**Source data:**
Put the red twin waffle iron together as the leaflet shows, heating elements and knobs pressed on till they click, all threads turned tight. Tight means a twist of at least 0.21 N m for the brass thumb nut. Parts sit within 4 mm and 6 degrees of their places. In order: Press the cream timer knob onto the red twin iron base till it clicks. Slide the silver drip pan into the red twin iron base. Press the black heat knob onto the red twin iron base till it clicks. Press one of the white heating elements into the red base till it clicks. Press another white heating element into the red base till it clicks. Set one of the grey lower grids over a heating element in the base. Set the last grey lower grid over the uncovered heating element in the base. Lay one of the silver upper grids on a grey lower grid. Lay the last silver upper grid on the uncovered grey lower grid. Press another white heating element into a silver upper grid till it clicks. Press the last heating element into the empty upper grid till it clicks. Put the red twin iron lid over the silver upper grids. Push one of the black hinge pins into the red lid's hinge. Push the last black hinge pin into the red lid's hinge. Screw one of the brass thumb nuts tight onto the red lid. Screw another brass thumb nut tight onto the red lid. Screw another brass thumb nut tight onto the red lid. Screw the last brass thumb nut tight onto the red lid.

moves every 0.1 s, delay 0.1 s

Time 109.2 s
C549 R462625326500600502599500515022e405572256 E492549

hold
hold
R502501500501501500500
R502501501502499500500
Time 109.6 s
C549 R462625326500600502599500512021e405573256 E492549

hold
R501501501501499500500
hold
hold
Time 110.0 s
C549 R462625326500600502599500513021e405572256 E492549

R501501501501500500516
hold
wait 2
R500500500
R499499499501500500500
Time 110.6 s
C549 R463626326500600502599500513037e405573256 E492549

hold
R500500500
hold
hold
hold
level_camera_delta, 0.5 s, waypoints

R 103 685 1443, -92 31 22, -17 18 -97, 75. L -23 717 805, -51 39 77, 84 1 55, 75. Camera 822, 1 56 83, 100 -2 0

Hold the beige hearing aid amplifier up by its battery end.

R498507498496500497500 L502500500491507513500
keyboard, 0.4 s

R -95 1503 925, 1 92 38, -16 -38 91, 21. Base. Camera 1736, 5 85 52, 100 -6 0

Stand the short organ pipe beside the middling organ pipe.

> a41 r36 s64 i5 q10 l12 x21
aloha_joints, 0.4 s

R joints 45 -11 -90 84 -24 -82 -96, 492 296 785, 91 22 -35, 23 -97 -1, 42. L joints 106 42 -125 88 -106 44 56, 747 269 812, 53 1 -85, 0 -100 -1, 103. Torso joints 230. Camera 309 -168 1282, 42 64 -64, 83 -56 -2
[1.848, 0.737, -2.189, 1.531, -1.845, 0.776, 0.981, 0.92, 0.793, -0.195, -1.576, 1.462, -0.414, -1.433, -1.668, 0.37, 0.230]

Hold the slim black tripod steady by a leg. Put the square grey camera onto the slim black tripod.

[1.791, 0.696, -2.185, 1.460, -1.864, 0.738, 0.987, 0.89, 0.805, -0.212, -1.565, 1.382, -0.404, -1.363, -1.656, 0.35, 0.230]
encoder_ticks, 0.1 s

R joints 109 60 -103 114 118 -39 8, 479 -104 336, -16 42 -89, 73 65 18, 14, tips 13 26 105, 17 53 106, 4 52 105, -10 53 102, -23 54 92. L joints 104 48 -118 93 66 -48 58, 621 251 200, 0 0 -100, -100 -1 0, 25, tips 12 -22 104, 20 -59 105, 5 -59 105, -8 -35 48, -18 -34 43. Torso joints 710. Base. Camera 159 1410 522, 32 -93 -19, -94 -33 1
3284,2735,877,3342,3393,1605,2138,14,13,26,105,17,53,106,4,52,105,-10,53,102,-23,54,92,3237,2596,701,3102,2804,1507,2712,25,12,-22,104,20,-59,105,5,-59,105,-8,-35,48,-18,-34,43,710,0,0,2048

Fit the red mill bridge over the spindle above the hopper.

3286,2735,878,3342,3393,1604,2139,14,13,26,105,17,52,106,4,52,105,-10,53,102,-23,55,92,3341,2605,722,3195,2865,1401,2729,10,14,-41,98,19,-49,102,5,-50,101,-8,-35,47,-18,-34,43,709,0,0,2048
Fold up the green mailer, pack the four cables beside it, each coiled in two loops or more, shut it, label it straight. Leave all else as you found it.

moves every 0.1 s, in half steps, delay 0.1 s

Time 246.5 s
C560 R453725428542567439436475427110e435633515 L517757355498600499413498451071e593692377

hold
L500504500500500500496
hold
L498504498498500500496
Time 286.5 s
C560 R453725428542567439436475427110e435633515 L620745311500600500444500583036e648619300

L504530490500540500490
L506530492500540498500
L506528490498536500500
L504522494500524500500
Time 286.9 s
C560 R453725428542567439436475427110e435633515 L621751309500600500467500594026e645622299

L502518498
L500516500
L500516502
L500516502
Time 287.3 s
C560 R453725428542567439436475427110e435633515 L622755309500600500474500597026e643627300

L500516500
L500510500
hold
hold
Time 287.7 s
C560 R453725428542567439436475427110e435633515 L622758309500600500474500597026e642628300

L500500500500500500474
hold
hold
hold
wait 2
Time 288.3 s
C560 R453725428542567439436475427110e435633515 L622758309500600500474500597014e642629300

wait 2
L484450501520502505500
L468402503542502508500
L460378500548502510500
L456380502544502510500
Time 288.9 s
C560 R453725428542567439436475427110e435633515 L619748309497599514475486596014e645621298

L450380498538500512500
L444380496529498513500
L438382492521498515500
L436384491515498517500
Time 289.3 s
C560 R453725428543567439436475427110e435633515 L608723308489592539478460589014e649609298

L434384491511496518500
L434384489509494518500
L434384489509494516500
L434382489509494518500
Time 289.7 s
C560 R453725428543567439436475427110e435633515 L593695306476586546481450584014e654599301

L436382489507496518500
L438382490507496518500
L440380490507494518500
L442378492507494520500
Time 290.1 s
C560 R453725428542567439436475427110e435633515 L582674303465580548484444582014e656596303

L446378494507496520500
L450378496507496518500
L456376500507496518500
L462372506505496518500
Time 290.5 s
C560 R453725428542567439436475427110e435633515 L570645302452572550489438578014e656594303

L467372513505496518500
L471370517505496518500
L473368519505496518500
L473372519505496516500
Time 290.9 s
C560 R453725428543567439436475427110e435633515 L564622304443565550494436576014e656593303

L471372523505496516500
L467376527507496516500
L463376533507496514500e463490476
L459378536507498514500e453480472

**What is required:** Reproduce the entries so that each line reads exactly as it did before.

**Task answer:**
Put the red twin waffle iron together as the leaflet shows, heating elements and knobs pressed on till they click, all threads turned tight. Tight means a twist of at least 0.21 N m for the brass thumb nut. Parts sit within 4 mm and 6 degrees of their places. In order: Press the cream timer knob onto the red twin iron base till it clicks. Slide the silver drip pan into the red twin iron base. Press the black heat knob onto the red twin iron base till it clicks. Press one of the white heating elements into the red base till it clicks. Press another white heating element into the red base till it clicks. Set one of the grey lower grids over a heating element in the base. Set the last grey lower grid over the uncovered heating element in the base. Lay one of the silver upper grids on a grey lower grid. Lay the last silver upper grid on the uncovered grey lower grid. Press another white heating element into a silver upper grid till it clicks. Press the last heating element into the empty upper grid till it clicks. Put the red twin iron lid over the silver upper grids. Push one of the black hinge pins into the red lid's hinge. Push the last black hinge pin into the red lid's hinge. Screw one of the brass thumb nuts tight onto the red lid. Screw another brass thumb nut tight onto the red lid. Screw another brass thumb nut tight onto the red lid. Screw the last brass thumb nut tight onto the red lid.

moves every 0.1 s, delay 0.1 s

Time 109.2 s
C549 R462625326500600502599500515022e405572256 E492549

hold
hold
R502501500501501500500
R502501501502499500500
Time 109.6 s
C549 R462625326500600502599500512021e405573256 E492549

hold
R501501501501499500500
hold
hold
Time 110.0 s
C549 R462625326500600502599500513021e405572256 E492549

R501501501501500500516
hold
wait 2
R500500500
R499499499501500500500
Time 110.6 s
C549 R463626326500600502599500513037e405573256 E492549

hold
R500500500
hold
hold
hold
level_camera_delta, 0.5 s, waypoints

R 103 685 1443, -92 31 22, -17 18 -97, 75. L -23 717 805, -51 39 77, 84 1 55, 75. Camera 822, 1 56 83, 100 -2 0

Hold the beige hearing aid amplifier up by its battery end.

R498507498496500497500 L502500500491507513500
keyboard, 0.4 s

R -95 1503 925, 1 92 38, -16 -38 91, 21. Base. Camera 1736, 5 85 52, 100 -6 0

Stand the short organ pipe beside the middling organ pipe.

> a41 r36 s64 i5 q10 l12 x21
aloha_joints, 0.4 s

R joints 45 -11 -90 84 -24 -82 -96, 492 296 785, 91 22 -35, 23 -97 -1, 42. L joints 106 42 -125 88 -106 44 56, 747 269 812, 53 1 -85, 0 -100 -1, 103. Torso joints 230. Camera 309 -168 1282, 42 64 -64, 83 -56 -2
[1.848, 0.737, -2.189, 1.531, -1.845, 0.776, 0.981, 0.92, 0.793, -0.195, -1.576, 1.462, -0.414, -1.433, -1.668, 0.37, 0.230]

Hold the slim black tripod steady by a leg. Put the square grey camera onto the slim black tripod.

[1.791, 0.696, -2.185, 1.460, -1.864, 0.738, 0.987, 0.89, 0.805, -0.212, -1.565, 1.382, -0.404, -1.363, -1.656, 0.35, 0.230]
encoder_ticks, 0.1 s

R joints 109 60 -103 114 118 -39 8, 479 -104 336, -16 42 -89, 73 65 18, 14, tips 13 26 105, 17 53 106, 4 52 105, -10 53 102, -23 54 92. L joints 104 48 -118 93 66 -48 58, 621 251 200, 0 0 -100, -100 -1 0, 25, tips 12 -22 104, 20 -59 105, 5 -59 105, -8 -35 48, -18 -34 43. Torso joints 710. Base. Camera 159 1410 522, 32 -93 -19, -94 -33 1
3284,2735,877,3342,3393,1605,2138,14,13,26,105,17,53,106,4,52,105,-10,53,102,-23,54,92,3237,2596,701,3102,2804,1507,2712,25,12,-22,104,20,-59,105,5,-59,105,-8,-35,48,-18,-34,43,710,0,0,2048

Fit the red mill bridge over the spindle above the hopper.

3286,2735,878,3342,3393,1604,2139,14,13,26,105,17,52,106,4,52,105,-10,53,102,-23,55,92,3341,2605,722,3195,2865,1401,2729,10,14,-41,98,19,-49,102,5,-50,101,-8,-35,47,-18,-34,43,709,0,0,2048
Fold up the green mailer, pack the four cables beside it, each coiled in two loops or more, shut it, label it straight. Leave all else as you found it.

moves every 0.1 s, in half steps, delay 0.1 s

Time 246.5 s
C560 R453725428542567439436475427110e435633515 L517757355498600499413498451071e593692377

hold
L500504500500500500496
hold
L498504498498500500496
Time 286.5 s
C560 R453725428542567439436475427110e435633515 L620745311500600500444500583036e648619300

L504530490500540500490
L506530492500540498500
L506528490498536500500
L504522494500524500500
Time 286.9 s
C560 R453725428542567439436475427110e435633515 L621751309500600500467500594026e645622299

L502518498
L500516500
L500516502
L500516502
Time 287.3 s
C560 R453725428542567439436475427110e435633515 L622755309500600500474500597026e643627300

L500516500
L500510500
hold
hold
Time 287.7 s
C560 R453725428542567439436475427110e435633515 L622758309500600500474500597026e642628300

L500500500500500500474
hold
hold
hold
wait 2
Time 288.3 s
C560 R453725428542567439436475427110e435633515 L622758309500600500474500597014e642629300

wait 2
L484450501520502505500
L468402503542502508500
L460378500548502510500
L456380502544502510500
Time 288.9 s
C560 R453725428542567439436475427110e435633515 L619748309497599514475486596014e645621298

L450380498538500512500
L444380496529498513500
L438382492521498515500
L436384491515498517500
Time 289.3 s
C560 R453725428543567439436475427110e435633515 L608723308489592539478460589014e649609298

L434384491511496518500
L434384489509494518500
L434384489509494516500
L434382489509494518500
Time 289.7 s
C560 R453725428543567439436475427110e435633515 L593695306476586546481450584014e654599301

L436382489507496518500
L438382490507496518500
L440380490507494518500
L442378492507494520500
Time 290.1 s
C560 R453725428542567439436475427110e435633515 L582674303465580548484444582014e656596303

L446378494507496520500
L450378496507496518500
L456376500507496518500
L462372506505496518500
Time 290.5 s
C560 R453725428542567439436475427110e435633515 L570645302452572550489438578014e656594303

L467372513505496518500
L471370517505496518500
L473368519505496518500
L473372519505496516500
Time 290.9 s
C560 R453725428543567439436475427110e435633515 L564622304443565550494436576014e656593303

L471372523505496516500
L467376527507496516500
L463376533507496514500e463490476
L459378536507498514500e453480472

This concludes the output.